The Bush strategy of using administrative rules to change environmental policy can be traced to the early days of the administration, according to documents and interviews with Republican political appointees.
One of the bluntest accounts of this agenda can be found in a 2001 transcript of a private presentation by electric industry lobbyist Quin Shea to utility, mining and rail executives. Shea did not know that a young trade association aide was taping his remarks, but said recently that the transcript captured the essence of what he said.

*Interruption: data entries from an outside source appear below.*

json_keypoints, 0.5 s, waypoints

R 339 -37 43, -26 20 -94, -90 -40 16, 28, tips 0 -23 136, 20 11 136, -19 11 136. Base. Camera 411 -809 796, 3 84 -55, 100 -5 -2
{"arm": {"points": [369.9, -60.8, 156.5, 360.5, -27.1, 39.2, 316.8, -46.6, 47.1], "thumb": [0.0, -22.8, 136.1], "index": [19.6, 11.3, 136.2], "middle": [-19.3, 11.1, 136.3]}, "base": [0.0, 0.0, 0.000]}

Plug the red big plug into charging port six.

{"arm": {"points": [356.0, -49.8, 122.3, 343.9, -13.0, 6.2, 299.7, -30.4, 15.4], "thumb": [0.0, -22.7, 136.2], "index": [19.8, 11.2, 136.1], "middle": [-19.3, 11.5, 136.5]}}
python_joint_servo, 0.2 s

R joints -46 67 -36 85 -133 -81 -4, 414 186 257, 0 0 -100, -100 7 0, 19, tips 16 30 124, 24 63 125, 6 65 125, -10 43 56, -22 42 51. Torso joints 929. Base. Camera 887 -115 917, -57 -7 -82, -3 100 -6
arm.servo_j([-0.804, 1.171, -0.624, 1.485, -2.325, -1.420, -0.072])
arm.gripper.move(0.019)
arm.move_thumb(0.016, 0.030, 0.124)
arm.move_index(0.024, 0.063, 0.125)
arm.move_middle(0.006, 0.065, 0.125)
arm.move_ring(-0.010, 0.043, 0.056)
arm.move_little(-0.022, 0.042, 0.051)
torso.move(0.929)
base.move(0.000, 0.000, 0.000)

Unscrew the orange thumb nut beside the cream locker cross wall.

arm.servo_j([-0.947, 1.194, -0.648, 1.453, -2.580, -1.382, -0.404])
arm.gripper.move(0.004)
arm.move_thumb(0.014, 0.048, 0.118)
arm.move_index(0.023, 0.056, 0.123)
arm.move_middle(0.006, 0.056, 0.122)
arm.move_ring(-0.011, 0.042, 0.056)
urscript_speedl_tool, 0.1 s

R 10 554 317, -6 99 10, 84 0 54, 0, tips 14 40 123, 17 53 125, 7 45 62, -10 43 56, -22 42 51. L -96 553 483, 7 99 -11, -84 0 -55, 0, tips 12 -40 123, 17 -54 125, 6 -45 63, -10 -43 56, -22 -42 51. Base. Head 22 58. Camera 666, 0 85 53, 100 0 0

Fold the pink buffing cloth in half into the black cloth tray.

He addressed the power company executives' biggest concern. As their industry is one of the nation's largest air polluters and contributors to greenhouse gases, they realized that new regulation was inevitable. They simply hoped that Bush could ease or delay the pain.
Shea told the executives that he had just come from White House meetings, and reported that Bush intended to bypass an unfriendly Congress and use EPA administrative rules to make pro-industry changes.
The smart move, the lobbyist said, would be to take a preemptive approach - create pollution controls that would be as palatable as possible for industry.
"The president is prepared to do this administratively," Shea said, according to the transcript. "The goal here will be to gain a foothold, an irreversible foothold, on the next generation of reasonable cost-effective sulfur dioxide and nitrogen oxide reduction, plus air toxics, that we can all live with and that someone else can't undo."
Holmstead, the assistant administrator for air from 2002 to 2006, said that when it became clear that Congress would not cooperate with the Bush agenda, it made sense for the administration to employ administrative rules.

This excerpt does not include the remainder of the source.